Figure 5 The top row shows the spatial averages of 1987–2011 annual precipitation for the WRF, PRISM, Newman, and Livneh datasets for the entirety of the inner WRF model domain at each respective data resolution. Topography at WRF and the coarsest product resolution are also shown (far left column; second and third rows). The difference and percent difference between each product and WRF are shown in the second and third rows.
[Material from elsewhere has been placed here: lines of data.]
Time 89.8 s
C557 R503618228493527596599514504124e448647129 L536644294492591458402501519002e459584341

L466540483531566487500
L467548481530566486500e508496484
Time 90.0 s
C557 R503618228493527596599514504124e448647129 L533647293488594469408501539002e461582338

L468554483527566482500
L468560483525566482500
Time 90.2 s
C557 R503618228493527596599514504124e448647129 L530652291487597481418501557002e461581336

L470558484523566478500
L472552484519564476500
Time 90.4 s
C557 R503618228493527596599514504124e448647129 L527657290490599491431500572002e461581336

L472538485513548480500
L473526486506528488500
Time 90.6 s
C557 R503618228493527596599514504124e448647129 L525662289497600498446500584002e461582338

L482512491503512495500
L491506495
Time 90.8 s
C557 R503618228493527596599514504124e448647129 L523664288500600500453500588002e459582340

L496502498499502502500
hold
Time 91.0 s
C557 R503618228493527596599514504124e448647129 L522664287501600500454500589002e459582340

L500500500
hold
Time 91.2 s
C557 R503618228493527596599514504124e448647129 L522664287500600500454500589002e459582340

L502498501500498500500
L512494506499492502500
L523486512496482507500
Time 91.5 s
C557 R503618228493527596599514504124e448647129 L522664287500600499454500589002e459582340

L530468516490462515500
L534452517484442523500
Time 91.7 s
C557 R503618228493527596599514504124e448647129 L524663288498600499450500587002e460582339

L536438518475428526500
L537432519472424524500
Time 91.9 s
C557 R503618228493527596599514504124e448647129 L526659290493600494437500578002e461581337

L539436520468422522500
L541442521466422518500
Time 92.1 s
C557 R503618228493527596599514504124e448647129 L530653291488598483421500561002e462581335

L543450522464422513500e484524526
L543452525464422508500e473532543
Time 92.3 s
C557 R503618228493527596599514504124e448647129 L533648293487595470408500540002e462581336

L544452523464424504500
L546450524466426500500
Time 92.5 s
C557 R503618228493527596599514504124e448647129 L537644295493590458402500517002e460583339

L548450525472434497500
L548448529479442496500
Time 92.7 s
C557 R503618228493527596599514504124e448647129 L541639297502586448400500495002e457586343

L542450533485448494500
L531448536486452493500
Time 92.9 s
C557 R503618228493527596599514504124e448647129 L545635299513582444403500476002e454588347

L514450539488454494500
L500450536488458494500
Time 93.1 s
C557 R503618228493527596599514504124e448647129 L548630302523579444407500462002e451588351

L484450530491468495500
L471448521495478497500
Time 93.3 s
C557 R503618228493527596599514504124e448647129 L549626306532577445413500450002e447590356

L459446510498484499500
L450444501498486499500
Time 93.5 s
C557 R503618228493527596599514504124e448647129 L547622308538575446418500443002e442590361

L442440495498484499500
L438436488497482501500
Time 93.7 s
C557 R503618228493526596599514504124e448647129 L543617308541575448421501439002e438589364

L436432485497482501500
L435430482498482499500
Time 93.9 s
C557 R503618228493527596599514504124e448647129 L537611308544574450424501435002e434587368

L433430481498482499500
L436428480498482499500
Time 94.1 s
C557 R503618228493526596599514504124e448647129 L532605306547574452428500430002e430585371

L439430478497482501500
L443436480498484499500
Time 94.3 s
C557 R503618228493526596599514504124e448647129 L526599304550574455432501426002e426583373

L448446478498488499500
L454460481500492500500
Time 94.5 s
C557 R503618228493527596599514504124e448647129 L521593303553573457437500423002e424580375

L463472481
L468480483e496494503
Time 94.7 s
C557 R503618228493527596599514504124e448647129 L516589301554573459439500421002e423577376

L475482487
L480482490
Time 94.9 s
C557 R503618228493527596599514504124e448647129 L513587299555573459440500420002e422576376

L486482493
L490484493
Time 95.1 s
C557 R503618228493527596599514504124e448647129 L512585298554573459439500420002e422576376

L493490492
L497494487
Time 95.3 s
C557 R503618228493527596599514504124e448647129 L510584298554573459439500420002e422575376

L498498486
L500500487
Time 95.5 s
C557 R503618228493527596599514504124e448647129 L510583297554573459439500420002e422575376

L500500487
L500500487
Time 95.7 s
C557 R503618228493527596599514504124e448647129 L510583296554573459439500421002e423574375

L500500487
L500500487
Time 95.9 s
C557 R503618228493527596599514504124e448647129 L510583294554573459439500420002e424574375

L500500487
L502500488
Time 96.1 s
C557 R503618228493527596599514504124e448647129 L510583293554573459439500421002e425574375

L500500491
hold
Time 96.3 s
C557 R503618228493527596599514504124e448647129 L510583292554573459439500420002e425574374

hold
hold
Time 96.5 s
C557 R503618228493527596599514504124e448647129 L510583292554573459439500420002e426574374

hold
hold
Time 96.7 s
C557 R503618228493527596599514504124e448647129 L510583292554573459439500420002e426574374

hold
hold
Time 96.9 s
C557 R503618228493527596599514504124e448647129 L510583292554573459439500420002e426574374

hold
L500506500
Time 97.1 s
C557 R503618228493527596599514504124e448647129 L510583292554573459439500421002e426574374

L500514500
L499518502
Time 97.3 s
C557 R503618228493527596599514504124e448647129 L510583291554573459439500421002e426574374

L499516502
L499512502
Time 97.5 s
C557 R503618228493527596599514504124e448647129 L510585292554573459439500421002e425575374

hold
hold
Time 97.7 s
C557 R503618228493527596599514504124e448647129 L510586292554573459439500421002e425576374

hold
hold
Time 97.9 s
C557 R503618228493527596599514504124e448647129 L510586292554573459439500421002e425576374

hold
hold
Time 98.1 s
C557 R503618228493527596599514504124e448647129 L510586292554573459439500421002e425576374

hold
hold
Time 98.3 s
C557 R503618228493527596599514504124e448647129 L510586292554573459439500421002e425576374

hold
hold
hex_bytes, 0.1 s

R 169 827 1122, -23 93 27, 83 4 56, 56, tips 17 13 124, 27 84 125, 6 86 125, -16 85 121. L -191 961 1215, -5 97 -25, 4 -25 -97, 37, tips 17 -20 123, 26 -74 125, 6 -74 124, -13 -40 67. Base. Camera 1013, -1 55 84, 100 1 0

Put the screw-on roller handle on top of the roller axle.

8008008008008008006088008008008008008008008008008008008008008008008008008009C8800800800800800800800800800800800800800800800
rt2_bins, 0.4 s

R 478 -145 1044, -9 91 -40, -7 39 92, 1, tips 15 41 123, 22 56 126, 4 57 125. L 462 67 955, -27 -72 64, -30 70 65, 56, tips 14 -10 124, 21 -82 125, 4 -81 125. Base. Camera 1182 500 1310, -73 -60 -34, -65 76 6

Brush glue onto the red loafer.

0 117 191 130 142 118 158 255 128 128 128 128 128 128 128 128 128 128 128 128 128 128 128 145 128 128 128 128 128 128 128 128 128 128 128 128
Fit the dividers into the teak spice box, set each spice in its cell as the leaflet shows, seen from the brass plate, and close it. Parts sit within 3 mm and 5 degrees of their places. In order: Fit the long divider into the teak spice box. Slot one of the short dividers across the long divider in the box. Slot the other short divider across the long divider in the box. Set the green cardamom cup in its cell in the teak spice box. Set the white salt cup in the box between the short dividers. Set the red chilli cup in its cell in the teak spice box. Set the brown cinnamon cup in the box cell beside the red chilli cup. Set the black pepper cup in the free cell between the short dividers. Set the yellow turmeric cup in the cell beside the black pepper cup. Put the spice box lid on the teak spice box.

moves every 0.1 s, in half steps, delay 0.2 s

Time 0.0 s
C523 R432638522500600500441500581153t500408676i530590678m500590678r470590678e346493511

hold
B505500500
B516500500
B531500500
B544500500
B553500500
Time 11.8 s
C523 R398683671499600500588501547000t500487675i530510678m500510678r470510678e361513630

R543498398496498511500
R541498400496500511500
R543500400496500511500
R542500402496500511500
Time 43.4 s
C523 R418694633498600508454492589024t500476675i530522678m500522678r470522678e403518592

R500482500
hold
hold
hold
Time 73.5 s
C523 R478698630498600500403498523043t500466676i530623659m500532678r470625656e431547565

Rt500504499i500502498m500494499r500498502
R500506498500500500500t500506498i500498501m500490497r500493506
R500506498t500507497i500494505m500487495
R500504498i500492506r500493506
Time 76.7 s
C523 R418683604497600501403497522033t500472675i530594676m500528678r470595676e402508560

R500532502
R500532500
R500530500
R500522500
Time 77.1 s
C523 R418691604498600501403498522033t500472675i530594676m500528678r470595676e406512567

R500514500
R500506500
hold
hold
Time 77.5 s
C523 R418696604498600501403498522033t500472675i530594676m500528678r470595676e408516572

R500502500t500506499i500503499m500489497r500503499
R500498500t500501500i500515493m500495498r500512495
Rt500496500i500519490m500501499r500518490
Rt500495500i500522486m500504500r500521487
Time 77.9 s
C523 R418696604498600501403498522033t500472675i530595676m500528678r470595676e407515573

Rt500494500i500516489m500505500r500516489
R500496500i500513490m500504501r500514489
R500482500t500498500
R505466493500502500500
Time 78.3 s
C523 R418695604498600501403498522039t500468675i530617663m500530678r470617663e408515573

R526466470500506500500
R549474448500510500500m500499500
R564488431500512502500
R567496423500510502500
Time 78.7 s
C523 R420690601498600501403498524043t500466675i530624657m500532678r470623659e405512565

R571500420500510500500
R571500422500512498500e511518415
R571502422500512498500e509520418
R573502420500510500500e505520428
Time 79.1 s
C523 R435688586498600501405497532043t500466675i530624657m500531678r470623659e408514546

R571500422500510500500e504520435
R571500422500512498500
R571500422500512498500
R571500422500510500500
3.3 Regional comparison of WRF and gridded datasets

Three gridded precipitation datasets, namely the PRISM (4 km or ∼ $\mathrm{1}/\mathrm{25}$^∘), Livneh ($\mathrm{1}/\mathrm{16}$^∘), and Newman ($\mathrm{1}/\mathrm{8}$^∘) products, are compared in Fig. 5 for water years between 1987 and 2012, as this is the time frame for which all data products are available. WRF is treated as the reference dataset, and the difference and percent error between each product are compared at the resolution of the coarsest product. For ease of comparison, we also bilinearly interpolate the curvilinear 1 km regular WRF grid onto a 0.01^∘ regular latitudinal and longitudinal grid. The differences in topography between the high-resolution WRF grid and the coarsest grid (0.125^∘) are also shown. The comparison of the water-year-averaged precipitation (1987–2012) shows significant differences between WRF and the gridded datasets, which are on the order of plus or minus 25 % and up to 400 mm in some regions. The differences among the gridded datasets are smaller, in particular between PRISM and Livneh. In general, WRF shows systematically less precipitation in the San Juan Mountains, Front Range, and Elk Mountains but sometimes more in the valleys and plateaus between ranges. PRISM shows a noticeable region of enhanced precipitation in the middle of the Elk Mountains (not far from the ERW) that is not as pronounced in the other geostatistical products. The differences between WRF and Newman are broadly similar to the other products, though WRF shows more precipitation in the southwestern corner of the domain around the Sangre de Cristo Mountains, whereas the opposite is true when compared against the other products. The mountain range is narrow and not well captured by the coarse scale of the topography at the 0.125^∘ resolution.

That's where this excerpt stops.